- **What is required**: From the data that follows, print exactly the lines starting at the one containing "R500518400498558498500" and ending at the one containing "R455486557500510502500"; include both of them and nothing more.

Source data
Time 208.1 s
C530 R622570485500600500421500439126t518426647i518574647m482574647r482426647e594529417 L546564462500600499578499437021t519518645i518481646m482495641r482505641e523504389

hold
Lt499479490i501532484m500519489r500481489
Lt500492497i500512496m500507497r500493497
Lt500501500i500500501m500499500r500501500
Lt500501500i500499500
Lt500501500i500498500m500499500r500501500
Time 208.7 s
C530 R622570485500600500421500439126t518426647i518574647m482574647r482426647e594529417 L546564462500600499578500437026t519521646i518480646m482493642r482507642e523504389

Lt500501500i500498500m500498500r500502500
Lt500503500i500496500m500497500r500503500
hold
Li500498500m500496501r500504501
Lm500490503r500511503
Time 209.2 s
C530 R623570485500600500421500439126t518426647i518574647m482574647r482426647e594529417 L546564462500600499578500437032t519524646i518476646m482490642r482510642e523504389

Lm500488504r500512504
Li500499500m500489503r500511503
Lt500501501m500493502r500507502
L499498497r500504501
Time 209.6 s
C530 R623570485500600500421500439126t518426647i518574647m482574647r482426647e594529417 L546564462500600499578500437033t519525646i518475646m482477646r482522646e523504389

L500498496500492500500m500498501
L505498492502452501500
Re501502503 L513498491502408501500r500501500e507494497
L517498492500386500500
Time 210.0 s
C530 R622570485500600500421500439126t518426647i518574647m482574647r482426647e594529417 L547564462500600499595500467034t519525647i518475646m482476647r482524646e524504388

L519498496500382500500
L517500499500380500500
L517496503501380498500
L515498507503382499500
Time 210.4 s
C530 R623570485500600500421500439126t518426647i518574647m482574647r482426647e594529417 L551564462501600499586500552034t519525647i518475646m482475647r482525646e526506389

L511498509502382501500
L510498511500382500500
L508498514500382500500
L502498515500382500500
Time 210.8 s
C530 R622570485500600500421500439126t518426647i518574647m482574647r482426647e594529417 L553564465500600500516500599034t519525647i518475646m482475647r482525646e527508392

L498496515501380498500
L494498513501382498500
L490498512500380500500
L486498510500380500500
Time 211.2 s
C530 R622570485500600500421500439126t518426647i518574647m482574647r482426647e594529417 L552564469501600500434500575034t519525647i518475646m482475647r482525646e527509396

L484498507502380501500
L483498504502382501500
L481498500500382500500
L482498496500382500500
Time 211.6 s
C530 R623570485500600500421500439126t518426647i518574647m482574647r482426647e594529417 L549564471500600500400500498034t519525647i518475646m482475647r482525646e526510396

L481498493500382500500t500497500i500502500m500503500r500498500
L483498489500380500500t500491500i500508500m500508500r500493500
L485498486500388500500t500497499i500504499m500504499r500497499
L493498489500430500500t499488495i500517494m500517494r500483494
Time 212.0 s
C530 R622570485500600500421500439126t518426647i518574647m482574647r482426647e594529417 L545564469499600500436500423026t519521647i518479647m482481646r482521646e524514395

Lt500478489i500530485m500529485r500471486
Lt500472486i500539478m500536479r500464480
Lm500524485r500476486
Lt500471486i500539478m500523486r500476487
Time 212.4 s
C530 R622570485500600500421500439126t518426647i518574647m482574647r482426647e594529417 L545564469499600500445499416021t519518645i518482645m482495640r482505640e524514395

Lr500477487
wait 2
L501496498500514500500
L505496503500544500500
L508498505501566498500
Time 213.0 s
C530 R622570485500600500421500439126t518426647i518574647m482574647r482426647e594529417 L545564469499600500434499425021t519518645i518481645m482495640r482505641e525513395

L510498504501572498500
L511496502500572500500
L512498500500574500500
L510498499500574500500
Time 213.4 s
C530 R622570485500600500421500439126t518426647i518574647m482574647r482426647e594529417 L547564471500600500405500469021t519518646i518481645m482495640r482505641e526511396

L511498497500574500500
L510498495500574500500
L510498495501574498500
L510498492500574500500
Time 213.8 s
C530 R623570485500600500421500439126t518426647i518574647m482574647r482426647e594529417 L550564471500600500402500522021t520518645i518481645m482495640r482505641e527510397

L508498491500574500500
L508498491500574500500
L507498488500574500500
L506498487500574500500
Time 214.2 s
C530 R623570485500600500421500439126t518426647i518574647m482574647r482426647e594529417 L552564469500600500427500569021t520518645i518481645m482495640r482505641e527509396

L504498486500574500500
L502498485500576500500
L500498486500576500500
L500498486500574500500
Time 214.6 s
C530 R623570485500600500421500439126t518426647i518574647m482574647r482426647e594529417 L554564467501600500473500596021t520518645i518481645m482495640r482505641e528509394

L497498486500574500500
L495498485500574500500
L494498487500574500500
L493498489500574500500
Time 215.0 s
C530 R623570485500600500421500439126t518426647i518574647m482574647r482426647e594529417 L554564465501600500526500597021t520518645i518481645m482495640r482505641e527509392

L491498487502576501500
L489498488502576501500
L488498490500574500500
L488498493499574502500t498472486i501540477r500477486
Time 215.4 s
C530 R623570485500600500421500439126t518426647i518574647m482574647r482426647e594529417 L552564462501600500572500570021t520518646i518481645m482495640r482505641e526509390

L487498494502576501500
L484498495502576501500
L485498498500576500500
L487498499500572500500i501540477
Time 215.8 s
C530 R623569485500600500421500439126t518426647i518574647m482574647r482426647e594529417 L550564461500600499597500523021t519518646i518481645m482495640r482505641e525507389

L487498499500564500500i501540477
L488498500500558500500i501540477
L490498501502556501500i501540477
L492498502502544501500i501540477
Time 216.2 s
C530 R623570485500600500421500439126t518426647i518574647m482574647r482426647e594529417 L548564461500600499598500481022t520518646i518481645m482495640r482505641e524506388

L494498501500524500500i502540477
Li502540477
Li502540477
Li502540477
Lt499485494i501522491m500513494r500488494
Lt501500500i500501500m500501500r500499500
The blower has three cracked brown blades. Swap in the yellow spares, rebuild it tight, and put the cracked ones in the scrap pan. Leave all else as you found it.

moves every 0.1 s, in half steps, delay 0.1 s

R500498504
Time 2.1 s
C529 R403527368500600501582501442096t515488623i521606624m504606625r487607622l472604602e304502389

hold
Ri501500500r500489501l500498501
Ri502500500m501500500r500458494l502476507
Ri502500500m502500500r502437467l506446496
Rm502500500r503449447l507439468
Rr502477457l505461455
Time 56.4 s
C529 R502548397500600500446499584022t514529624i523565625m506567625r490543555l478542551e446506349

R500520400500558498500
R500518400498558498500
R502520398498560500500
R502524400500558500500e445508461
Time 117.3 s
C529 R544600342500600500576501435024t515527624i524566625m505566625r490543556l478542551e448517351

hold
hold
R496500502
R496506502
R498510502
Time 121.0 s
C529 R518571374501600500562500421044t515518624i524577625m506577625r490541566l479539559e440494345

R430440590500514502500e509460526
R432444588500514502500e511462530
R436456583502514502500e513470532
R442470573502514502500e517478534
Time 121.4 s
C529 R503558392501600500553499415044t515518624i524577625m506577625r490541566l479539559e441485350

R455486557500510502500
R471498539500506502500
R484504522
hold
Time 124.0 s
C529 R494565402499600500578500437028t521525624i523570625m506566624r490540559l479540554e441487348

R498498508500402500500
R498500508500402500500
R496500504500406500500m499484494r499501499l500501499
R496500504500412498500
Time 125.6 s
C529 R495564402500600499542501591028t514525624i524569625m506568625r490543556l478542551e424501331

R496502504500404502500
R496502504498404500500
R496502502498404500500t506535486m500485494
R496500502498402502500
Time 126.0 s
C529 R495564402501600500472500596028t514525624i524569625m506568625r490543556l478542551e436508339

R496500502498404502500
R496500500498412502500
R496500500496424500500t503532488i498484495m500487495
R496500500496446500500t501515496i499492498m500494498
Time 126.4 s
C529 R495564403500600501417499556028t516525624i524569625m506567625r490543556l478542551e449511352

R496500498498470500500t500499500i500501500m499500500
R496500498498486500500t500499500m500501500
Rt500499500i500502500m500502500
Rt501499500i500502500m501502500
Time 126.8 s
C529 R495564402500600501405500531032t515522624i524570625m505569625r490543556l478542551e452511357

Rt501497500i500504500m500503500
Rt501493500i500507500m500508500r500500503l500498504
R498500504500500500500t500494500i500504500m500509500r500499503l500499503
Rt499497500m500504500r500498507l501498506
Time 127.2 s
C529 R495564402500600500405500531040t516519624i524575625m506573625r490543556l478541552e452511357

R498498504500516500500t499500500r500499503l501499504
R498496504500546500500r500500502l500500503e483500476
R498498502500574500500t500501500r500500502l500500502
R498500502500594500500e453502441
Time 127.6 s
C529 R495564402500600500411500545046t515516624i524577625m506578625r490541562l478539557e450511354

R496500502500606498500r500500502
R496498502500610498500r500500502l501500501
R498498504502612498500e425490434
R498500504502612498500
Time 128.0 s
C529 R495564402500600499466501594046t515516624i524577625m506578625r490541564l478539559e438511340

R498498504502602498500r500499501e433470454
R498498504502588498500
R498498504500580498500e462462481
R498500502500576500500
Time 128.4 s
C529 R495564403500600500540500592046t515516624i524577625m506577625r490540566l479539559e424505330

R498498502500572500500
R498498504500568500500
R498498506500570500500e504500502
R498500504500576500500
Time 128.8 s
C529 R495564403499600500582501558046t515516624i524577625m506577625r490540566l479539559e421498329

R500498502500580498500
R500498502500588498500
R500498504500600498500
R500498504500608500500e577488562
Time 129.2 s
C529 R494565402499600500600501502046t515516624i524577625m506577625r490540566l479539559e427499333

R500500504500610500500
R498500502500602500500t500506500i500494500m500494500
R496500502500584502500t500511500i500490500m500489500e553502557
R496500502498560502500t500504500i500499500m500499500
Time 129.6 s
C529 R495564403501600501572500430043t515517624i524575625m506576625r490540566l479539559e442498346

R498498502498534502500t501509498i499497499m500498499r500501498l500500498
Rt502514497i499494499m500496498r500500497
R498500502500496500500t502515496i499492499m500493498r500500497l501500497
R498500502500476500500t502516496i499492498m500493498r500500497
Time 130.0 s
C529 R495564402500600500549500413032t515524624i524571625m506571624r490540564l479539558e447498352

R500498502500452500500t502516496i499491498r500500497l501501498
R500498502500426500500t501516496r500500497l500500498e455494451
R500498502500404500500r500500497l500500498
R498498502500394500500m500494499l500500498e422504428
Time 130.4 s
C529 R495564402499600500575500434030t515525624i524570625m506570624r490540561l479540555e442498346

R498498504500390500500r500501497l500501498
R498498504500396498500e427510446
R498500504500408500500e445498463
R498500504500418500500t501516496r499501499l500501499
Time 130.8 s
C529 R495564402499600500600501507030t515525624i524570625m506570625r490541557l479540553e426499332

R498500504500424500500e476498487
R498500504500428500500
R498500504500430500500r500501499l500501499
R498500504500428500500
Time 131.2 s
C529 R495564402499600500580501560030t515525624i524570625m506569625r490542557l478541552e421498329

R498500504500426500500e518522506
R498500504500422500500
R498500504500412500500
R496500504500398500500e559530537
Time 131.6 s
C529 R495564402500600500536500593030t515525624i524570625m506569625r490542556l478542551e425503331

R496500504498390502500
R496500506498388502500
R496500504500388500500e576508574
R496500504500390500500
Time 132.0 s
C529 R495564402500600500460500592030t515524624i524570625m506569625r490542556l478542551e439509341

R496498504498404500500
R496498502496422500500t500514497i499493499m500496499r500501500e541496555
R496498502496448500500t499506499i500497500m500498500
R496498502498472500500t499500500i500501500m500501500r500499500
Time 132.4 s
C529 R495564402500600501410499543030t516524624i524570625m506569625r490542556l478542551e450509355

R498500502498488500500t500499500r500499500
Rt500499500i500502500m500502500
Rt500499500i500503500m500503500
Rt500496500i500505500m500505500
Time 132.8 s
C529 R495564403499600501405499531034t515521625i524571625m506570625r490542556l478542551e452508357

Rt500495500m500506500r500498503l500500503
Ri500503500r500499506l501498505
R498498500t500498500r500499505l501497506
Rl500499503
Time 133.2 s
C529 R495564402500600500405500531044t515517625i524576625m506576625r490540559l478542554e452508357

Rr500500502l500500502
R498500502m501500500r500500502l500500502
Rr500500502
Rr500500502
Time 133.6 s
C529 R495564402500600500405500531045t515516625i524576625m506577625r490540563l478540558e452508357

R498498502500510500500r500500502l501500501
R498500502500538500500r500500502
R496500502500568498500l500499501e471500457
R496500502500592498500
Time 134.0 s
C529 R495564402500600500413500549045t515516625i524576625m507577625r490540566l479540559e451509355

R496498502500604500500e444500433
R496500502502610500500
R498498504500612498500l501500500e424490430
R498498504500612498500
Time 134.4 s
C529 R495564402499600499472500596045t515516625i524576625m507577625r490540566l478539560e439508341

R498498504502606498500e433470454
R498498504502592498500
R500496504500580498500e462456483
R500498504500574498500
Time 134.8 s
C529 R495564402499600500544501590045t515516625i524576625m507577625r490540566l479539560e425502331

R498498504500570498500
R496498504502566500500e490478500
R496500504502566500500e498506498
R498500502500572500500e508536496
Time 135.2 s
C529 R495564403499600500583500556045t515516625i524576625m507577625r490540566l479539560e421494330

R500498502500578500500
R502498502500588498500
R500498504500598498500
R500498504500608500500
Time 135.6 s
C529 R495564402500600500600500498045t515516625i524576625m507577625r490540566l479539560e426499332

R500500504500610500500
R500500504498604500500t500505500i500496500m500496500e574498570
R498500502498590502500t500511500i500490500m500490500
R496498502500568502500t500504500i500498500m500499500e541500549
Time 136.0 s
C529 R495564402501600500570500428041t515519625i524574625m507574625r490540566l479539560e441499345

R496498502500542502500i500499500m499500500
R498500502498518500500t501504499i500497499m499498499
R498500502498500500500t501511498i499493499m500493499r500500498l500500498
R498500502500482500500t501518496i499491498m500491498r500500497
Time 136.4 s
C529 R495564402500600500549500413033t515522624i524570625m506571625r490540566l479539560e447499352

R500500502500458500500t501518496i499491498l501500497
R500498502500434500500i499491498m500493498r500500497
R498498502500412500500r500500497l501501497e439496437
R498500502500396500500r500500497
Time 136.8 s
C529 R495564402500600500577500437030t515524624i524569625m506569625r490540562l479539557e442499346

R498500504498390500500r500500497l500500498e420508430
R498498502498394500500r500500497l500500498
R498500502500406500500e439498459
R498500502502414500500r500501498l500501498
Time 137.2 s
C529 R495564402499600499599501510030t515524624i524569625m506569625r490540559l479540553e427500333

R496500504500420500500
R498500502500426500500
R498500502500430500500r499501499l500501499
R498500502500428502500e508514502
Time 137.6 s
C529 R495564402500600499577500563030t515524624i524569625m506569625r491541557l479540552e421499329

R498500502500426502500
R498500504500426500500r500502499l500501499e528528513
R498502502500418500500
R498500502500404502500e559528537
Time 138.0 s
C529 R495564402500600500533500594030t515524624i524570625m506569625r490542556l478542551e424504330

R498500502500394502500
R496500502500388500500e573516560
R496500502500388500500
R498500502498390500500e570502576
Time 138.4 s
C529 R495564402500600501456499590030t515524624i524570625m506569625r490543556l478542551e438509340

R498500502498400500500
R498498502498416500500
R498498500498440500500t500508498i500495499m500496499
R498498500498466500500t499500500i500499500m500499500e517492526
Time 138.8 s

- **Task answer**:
R500518400498558498500
R502520398498560500500
R502524400500558500500e445508461
Time 117.3 s
C529 R544600342500600500576501435024t515527624i524566625m505566625r490543556l478542551e448517351

hold
hold
R496500502
R496506502
R498510502
Time 121.0 s
C529 R518571374501600500562500421044t515518624i524577625m506577625r490541566l479539559e440494345

R430440590500514502500e509460526
R432444588500514502500e511462530
R436456583502514502500e513470532
R442470573502514502500e517478534
Time 121.4 s
C529 R503558392501600500553499415044t515518624i524577625m506577625r490541566l479539559e441485350

R455486557500510502500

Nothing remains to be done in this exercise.